Predictive Maintenance - not a theory but a practical application to produce tangible benefits

Predictive Maintenance - not a theory but a practical application to produce tangible benefits

Among the most frequent causes of production stoppages, and thus of a company's loss of tangible and intangible resources, plant failures are a critical issue that can occur in any industrial setting. 

Although the certainty of being able to avoid them altogether is remote, the introduction of predictive maintenance, compared to the reactive maintenance employed until the 1980s, has numerous advantages referring to the optimization of machines and processes. 

It is, in fact, a Smart Maintenance procedure that makes it possible to predict the risk of anomalies and plan the interventions necessary to curb or avoid failures, as well as to encourage the training of skilled labor and streamline parts replacement operations.

In addition, the combined use with Industry 4.0 technologies increases the benefits from this practice, as they further simplify the issuance, collection and understanding of meaningful data for efficient machine management.
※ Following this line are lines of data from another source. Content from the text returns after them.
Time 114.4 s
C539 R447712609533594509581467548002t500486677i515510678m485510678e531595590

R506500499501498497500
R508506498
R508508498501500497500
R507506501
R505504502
An example is the case of a customer operating in the plastics industry, whose production performance was affected precisely because of a crucial system-wide plant failure that occurred about a year and a half ago. Specifically, the damage affected three water filling pumps, resulting in a total shutdown of the medium. The impact on production was significant, as onerous intervention costs were compounded by economic losses due to the interruption of the work cycle. In this case, in fact, the prolonged MTTR, i.e., the average repair time, hampered work shifts forcing the stoppage of labor. 

Since this was an issue encountered other times in the past, the customer had already taken a reactive approach, trying to improve maintenance by switching from a fix when fail policy-whose purpose is only corrective-to a preventive one, based on planning the interventions to be addressed to avoid the occurrence of failures. However, despite the decrease in the number of damages suffered by the plant, the limitations found by this change were mainly on the economic side of the business. In other words, planned stops to act on machinery and prevent breakdowns continued to affect costs, making them excessive and difficult to sustain.
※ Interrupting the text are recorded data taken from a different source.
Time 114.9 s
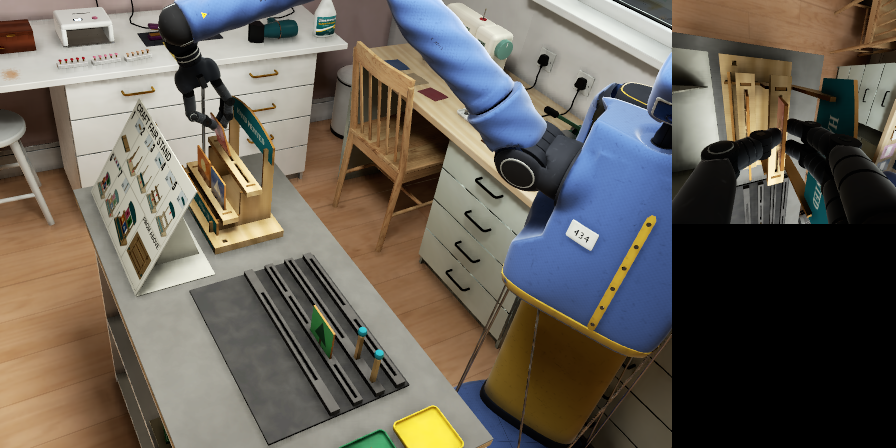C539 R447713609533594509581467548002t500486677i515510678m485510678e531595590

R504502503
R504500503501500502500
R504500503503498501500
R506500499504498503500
Hence the management's decision to turn to the Automate team for the purpose of defining and developing in synergy a predictive maintenance project thanks to which it would significantly improve the management of machinery with a strong focus on cost containment and at the same time ensuring full production uptime and above all reduction of risks such as to produce negative consequences for the business. 

The first step in this direction was the company's initiation of a fully autonomous offline data collection prior to the start of the project. This was a smart choice as it was functional in improving the readability of the machinery and categorizing problems encountered over time. In fact, the same data provided a useful base from which to build a quality solution, the value of which derives mainly from the ability to handle complexities of various kinds. On the one hand certainly that of collaboration between different skills, but without forgetting the need - which emerged already during the analysis phase - to consider in parallel the integration of a platform for real-time data collection with existing systems and the implementation of forecasting software and algorithms in order to make them flexible, secure and reliable. In order to achieve this, in addition to the work of selecting the most suitable Data Analysis and Machine Learning methodologies, it was deemed appropriate to involve management in all the choices related to the different project phases, so as to reinforce in parallel the client's awareness and autonomy.

Acting in this way also made it possible to better address the issues that arose during the first moments of analysis and design of the technology architecture. For example, having to respond to a discrepancy of information produced by the data collected by the company - fragmented and not entirely consistent with the dynamics of failures - or the difficulty of imagining in advance the real usefulness of the monitoring system to avoid failures and, above all, to plan the necessary maintenance operations. 

In the first case, the data collected were read by initiating pre-processing and cleaning actions in order to extract value from them, while the planning of implementations was optimized through constant audits, giving the customer the opportunity to immediately appreciate the results achieved. A well-established approach that is still relevant eighteen months after commissioning of the solution, which, by aligning with the different production needs, has an evolutionary nature for which the intervention of the technology partner has been required at different times: to modify the software, add new sensors, assist the staff in learning some specific indications provided by the algorithm or intervene in other areas of the value chain such as, for example, the presses.

The ability to interpret machine behavior, along with a greater understanding of the causes of failure, has enabled the company to date to reduce the number of repairs needed in a year by 20 percent and the average maintenance time by 30 percent.

Of course, this was a gradual process for both management and employees, so that both could embrace the change with awareness, feeling mastery of the new technologies introduced. Therefore, after an initial analysis and ideation phase, the development of the solution followed three phases, respectively inherent to: 

• The integration of the platform for real-time data collection and visualization, aimed at making some complex dynamics accessible and activating an alerting system to control some possible issues.
• The collection of data and the development of the predictive algorithms needed to read them, which in this case made it possible to identify alerts and avoid the recurrence of the malfunction based on the variation of certain quantities from previous experience.
• A further improvement of the Predictive Maintenance method adopted, which proved capable of acting on the three machines by exploiting the information produced in order to predict a type of failure one month in advance. Sufficient time to prevent breakdown and plan maintenance without the risk of hindering production.